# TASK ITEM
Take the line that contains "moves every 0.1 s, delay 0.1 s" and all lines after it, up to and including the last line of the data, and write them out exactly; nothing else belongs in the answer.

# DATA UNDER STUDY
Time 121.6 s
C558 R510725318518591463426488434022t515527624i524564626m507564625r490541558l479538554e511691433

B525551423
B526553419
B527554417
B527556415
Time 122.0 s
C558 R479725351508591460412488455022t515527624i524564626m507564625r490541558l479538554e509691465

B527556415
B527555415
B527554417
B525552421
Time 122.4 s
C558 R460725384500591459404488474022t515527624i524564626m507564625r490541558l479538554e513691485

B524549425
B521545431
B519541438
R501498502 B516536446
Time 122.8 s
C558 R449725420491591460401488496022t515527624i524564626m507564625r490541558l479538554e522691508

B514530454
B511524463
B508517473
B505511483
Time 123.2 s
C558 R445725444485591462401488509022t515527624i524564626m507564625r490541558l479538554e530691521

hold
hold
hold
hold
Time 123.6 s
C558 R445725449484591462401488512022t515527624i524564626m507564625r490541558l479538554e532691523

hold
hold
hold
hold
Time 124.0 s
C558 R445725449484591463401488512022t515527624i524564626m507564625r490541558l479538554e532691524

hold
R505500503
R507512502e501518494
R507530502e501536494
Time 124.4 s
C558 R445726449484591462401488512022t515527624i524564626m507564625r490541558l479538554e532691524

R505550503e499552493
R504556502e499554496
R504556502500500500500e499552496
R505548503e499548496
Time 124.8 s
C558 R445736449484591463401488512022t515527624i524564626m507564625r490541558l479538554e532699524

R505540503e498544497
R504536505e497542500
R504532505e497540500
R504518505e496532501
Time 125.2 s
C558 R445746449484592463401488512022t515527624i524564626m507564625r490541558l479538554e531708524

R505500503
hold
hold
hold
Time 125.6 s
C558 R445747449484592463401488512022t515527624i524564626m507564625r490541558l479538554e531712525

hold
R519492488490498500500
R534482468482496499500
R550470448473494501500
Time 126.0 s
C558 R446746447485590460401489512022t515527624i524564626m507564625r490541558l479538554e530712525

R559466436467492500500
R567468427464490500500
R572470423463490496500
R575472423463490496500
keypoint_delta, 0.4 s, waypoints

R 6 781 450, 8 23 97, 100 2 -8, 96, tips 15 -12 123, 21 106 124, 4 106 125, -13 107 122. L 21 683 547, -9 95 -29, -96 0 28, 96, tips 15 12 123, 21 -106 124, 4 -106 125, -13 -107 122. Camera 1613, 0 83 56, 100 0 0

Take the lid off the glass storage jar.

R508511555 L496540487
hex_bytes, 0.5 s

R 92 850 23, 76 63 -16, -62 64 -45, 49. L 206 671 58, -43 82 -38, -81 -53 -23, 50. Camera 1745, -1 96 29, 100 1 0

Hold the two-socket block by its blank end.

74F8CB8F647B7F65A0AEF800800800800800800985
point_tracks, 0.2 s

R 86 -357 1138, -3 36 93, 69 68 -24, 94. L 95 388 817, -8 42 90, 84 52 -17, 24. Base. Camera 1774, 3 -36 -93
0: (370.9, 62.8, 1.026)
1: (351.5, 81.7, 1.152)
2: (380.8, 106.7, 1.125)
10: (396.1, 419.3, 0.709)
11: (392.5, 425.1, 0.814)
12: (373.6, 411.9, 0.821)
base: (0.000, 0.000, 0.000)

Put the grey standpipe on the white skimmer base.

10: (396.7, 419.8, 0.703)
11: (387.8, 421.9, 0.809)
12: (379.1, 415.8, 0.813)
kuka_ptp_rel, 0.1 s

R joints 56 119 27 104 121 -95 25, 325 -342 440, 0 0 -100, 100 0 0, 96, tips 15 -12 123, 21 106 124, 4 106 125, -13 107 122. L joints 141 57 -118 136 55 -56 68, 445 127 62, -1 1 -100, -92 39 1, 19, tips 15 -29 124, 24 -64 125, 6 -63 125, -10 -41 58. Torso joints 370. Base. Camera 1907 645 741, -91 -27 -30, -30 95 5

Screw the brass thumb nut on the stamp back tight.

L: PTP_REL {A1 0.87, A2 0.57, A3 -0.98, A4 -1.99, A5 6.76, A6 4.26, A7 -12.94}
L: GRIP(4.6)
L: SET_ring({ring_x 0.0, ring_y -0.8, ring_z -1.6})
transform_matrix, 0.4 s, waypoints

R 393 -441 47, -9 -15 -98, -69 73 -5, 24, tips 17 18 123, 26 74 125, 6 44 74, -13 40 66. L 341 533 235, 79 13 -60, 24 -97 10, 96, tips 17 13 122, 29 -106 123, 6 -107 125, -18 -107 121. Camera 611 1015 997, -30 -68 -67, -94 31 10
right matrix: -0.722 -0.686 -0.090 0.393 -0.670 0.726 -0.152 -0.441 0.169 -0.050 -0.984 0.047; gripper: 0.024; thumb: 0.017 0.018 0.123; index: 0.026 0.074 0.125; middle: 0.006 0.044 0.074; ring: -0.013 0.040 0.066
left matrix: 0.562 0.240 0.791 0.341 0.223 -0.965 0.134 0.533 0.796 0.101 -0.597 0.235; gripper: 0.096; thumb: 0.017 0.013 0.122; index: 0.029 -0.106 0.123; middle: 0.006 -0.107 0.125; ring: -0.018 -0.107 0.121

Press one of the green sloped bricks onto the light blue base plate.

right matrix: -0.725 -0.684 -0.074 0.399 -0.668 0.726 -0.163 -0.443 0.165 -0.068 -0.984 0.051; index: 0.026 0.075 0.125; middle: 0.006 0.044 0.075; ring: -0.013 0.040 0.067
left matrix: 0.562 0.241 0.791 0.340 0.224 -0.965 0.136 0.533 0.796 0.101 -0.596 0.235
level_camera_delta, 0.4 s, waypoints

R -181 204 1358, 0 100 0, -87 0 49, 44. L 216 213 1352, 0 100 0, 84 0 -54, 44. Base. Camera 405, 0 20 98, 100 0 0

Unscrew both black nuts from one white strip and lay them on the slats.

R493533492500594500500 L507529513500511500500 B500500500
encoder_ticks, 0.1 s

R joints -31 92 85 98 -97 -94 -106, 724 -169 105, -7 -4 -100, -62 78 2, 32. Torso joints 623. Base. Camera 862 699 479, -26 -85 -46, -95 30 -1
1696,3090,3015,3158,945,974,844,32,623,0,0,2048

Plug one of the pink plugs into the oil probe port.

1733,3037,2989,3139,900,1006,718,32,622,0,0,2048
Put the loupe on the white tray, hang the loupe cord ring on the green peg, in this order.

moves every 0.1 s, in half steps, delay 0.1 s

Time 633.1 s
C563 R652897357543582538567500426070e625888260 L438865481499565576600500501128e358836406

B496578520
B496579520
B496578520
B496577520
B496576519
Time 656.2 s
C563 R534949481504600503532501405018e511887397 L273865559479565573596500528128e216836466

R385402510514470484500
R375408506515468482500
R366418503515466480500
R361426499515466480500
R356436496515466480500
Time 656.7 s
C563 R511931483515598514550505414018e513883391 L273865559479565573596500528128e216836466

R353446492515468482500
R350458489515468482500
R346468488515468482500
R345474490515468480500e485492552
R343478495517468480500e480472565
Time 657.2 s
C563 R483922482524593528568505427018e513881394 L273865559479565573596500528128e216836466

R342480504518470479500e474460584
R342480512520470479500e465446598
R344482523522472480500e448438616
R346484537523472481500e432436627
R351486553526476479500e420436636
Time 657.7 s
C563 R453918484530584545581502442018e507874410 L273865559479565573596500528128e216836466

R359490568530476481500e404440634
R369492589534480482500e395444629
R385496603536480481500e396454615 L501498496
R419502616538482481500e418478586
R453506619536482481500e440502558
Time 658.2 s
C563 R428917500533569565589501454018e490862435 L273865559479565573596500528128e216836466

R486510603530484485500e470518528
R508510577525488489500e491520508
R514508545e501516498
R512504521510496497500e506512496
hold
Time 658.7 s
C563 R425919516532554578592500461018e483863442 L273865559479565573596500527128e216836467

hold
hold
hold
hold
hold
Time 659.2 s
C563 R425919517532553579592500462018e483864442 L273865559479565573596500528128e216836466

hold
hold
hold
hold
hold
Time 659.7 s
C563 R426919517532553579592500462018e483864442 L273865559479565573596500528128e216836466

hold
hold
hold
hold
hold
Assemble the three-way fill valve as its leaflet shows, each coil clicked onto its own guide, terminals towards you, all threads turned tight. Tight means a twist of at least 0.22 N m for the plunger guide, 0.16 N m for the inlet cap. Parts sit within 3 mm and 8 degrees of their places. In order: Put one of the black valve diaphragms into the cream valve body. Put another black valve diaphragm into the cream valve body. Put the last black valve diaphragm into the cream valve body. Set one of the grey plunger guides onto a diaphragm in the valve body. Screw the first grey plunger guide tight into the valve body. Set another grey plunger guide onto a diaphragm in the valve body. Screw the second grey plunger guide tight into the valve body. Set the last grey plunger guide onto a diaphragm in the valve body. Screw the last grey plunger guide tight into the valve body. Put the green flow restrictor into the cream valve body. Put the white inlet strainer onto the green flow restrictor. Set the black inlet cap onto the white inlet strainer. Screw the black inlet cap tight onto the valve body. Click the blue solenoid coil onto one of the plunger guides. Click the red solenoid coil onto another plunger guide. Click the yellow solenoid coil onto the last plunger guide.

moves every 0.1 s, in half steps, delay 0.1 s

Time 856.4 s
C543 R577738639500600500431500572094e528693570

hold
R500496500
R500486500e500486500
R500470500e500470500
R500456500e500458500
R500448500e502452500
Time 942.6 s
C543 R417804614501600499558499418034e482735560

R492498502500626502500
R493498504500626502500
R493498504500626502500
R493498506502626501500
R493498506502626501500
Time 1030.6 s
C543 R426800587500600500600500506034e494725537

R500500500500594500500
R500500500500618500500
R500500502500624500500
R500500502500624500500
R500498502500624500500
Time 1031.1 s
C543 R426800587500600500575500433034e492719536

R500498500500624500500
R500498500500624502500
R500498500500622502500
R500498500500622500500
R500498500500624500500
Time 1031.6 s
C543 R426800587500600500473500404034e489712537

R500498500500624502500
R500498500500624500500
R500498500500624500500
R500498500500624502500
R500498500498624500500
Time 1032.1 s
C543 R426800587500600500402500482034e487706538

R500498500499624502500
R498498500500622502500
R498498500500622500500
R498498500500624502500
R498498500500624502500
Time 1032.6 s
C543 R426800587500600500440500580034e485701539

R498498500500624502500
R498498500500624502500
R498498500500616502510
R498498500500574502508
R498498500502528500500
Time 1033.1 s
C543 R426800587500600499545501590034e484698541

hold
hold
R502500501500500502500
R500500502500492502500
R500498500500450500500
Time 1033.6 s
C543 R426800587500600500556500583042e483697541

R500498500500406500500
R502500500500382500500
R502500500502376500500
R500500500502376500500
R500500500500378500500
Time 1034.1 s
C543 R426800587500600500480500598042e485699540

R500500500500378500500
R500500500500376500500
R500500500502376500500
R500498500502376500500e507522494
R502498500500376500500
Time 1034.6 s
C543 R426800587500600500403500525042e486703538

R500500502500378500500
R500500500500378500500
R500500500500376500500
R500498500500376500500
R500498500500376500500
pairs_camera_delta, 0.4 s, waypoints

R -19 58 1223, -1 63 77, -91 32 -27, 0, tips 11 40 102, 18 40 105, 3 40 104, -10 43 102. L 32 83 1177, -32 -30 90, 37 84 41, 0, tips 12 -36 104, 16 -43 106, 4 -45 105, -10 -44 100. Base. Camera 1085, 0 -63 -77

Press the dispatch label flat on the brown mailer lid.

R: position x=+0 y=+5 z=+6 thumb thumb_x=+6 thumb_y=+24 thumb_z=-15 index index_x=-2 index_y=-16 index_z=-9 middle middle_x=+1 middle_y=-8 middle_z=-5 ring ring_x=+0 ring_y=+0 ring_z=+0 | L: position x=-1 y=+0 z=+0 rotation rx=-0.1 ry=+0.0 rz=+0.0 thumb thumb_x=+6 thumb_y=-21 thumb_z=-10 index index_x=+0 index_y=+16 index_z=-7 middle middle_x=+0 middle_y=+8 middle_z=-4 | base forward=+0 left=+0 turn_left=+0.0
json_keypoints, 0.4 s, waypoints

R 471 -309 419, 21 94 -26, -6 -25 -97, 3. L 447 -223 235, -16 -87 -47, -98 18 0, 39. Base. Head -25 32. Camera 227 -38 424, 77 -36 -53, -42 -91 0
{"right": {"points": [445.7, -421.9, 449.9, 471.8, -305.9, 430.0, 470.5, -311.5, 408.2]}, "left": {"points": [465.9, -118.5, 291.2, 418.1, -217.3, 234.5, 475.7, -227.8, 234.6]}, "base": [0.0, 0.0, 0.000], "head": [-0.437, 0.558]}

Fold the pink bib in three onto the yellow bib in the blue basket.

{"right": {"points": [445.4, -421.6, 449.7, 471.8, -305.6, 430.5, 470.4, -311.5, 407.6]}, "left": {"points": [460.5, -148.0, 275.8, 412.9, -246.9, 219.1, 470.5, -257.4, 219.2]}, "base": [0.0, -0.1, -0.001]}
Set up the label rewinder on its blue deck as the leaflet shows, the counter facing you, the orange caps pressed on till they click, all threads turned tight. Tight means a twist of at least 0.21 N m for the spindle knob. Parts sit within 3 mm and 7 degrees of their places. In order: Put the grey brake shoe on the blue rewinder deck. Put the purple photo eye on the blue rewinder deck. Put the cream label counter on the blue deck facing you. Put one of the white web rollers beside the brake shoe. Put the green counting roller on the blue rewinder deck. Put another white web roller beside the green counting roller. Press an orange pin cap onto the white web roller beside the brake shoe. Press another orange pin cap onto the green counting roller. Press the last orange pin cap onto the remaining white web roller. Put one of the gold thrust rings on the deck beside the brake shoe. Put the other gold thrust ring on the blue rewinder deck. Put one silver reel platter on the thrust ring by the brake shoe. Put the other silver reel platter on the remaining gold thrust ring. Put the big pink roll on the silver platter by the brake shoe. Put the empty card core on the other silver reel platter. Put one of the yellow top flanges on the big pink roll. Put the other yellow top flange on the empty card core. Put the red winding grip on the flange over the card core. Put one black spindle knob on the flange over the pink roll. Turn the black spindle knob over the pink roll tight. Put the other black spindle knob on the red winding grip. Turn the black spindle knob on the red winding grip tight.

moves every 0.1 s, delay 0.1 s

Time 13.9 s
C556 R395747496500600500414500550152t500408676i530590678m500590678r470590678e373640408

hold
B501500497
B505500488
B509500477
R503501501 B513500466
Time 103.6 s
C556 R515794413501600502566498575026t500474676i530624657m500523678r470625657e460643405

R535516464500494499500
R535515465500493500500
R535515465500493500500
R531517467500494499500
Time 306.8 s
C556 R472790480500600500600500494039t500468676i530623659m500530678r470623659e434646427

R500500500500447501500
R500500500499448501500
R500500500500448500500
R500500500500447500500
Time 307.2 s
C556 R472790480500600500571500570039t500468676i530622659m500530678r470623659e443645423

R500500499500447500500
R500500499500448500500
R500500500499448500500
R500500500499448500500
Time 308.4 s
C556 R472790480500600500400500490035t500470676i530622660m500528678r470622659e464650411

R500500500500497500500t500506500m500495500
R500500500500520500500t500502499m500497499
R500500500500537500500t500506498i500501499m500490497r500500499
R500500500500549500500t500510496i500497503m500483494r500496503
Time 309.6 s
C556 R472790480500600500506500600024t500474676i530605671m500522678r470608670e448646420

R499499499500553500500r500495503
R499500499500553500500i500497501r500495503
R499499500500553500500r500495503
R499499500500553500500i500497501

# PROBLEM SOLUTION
moves every 0.1 s, delay 0.1 s

Time 13.9 s
C556 R395747496500600500414500550152t500408676i530590678m500590678r470590678e373640408

hold
B501500497
B505500488
B509500477
R503501501 B513500466
Time 103.6 s
C556 R515794413501600502566498575026t500474676i530624657m500523678r470625657e460643405

R535516464500494499500
R535515465500493500500
R535515465500493500500
R531517467500494499500
Time 306.8 s
C556 R472790480500600500600500494039t500468676i530623659m500530678r470623659e434646427

R500500500500447501500
R500500500499448501500
R500500500500448500500
R500500500500447500500
Time 307.2 s
C556 R472790480500600500571500570039t500468676i530622659m500530678r470623659e443645423

R500500499500447500500
R500500499500448500500
R500500500499448500500
R500500500499448500500
Time 308.4 s
C556 R472790480500600500400500490035t500470676i530622660m500528678r470622659e464650411

R500500500500497500500t500506500m500495500
R500500500500520500500t500502499m500497499
R500500500500537500500t500506498i500501499m500490497r500500499
R500500500500549500500t500510496i500497503m500483494r500496503
Time 309.6 s
C556 R472790480500600500506500600024t500474676i530605671m500522678r470608670e448646420

R499499499500553500500r500495503
R499500499500553500500i500497501r500495503
R499499500500553500500r500495503
R499499500500553500500i500497501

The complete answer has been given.